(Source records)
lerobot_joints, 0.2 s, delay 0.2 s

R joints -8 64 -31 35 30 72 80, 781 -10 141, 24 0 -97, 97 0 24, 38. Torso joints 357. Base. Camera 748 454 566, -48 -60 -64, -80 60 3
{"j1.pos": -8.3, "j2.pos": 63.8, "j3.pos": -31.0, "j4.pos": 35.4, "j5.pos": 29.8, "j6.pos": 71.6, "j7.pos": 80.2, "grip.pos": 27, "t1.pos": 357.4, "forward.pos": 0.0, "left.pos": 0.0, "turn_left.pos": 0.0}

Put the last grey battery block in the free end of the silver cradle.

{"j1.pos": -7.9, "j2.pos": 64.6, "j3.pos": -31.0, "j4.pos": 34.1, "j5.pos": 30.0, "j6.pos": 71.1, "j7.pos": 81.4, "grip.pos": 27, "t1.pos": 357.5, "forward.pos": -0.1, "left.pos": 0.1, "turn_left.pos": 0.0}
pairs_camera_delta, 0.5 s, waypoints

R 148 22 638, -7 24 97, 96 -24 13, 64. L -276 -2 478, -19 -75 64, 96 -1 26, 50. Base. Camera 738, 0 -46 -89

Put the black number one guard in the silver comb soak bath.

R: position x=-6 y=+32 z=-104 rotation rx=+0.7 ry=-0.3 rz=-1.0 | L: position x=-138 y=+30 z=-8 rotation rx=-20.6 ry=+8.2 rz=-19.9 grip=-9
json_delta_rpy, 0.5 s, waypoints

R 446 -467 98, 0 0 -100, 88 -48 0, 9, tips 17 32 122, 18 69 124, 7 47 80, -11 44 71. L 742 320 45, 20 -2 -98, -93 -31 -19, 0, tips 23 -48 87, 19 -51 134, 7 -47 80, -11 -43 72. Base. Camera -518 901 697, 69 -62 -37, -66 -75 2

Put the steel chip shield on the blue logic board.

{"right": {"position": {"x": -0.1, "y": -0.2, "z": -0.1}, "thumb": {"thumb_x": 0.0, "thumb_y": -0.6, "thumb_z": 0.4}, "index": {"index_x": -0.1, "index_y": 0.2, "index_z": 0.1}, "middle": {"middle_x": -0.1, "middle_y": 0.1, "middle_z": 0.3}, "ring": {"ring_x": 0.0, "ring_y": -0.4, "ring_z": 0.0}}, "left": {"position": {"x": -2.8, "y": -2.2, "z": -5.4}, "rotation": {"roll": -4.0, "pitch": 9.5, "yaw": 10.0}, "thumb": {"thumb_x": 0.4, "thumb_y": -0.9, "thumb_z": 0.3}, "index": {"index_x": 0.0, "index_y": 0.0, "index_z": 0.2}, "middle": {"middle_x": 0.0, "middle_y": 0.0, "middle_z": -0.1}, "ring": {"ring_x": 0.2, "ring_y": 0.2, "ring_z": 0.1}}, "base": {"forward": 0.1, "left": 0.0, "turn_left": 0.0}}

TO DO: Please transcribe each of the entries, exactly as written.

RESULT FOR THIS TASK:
lerobot_joints, 0.2 s, delay 0.2 s

R joints -8 64 -31 35 30 72 80, 781 -10 141, 24 0 -97, 97 0 24, 38. Torso joints 357. Base. Camera 748 454 566, -48 -60 -64, -80 60 3
{"j1.pos": -8.3, "j2.pos": 63.8, "j3.pos": -31.0, "j4.pos": 35.4, "j5.pos": 29.8, "j6.pos": 71.6, "j7.pos": 80.2, "grip.pos": 27, "t1.pos": 357.4, "forward.pos": 0.0, "left.pos": 0.0, "turn_left.pos": 0.0}

Put the last grey battery block in the free end of the silver cradle.

{"j1.pos": -7.9, "j2.pos": 64.6, "j3.pos": -31.0, "j4.pos": 34.1, "j5.pos": 30.0, "j6.pos": 71.1, "j7.pos": 81.4, "grip.pos": 27, "t1.pos": 357.5, "forward.pos": -0.1, "left.pos": 0.1, "turn_left.pos": 0.0}
pairs_camera_delta, 0.5 s, waypoints

R 148 22 638, -7 24 97, 96 -24 13, 64. L -276 -2 478, -19 -75 64, 96 -1 26, 50. Base. Camera 738, 0 -46 -89

Put the black number one guard in the silver comb soak bath.

R: position x=-6 y=+32 z=-104 rotation rx=+0.7 ry=-0.3 rz=-1.0 | L: position x=-138 y=+30 z=-8 rotation rx=-20.6 ry=+8.2 rz=-19.9 grip=-9
json_delta_rpy, 0.5 s, waypoints

R 446 -467 98, 0 0 -100, 88 -48 0, 9, tips 17 32 122, 18 69 124, 7 47 80, -11 44 71. L 742 320 45, 20 -2 -98, -93 -31 -19, 0, tips 23 -48 87, 19 -51 134, 7 -47 80, -11 -43 72. Base. Camera -518 901 697, 69 -62 -37, -66 -75 2

Put the steel chip shield on the blue logic board.

{"right": {"position": {"x": -0.1, "y": -0.2, "z": -0.1}, "thumb": {"thumb_x": 0.0, "thumb_y": -0.6, "thumb_z": 0.4}, "index": {"index_x": -0.1, "index_y": 0.2, "index_z": 0.1}, "middle": {"middle_x": -0.1, "middle_y": 0.1, "middle_z": 0.3}, "ring": {"ring_x": 0.0, "ring_y": -0.4, "ring_z": 0.0}}, "left": {"position": {"x": -2.8, "y": -2.2, "z": -5.4}, "rotation": {"roll": -4.0, "pitch": 9.5, "yaw": 10.0}, "thumb": {"thumb_x": 0.4, "thumb_y": -0.9, "thumb_z": 0.3}, "index": {"index_x": 0.0, "index_y": 0.0, "index_z": 0.2}, "middle": {"middle_x": 0.0, "middle_y": 0.0, "middle_z": -0.1}, "ring": {"ring_x": 0.2, "ring_y": 0.2, "ring_z": 0.1}}, "base": {"forward": 0.1, "left": 0.0, "turn_left": 0.0}}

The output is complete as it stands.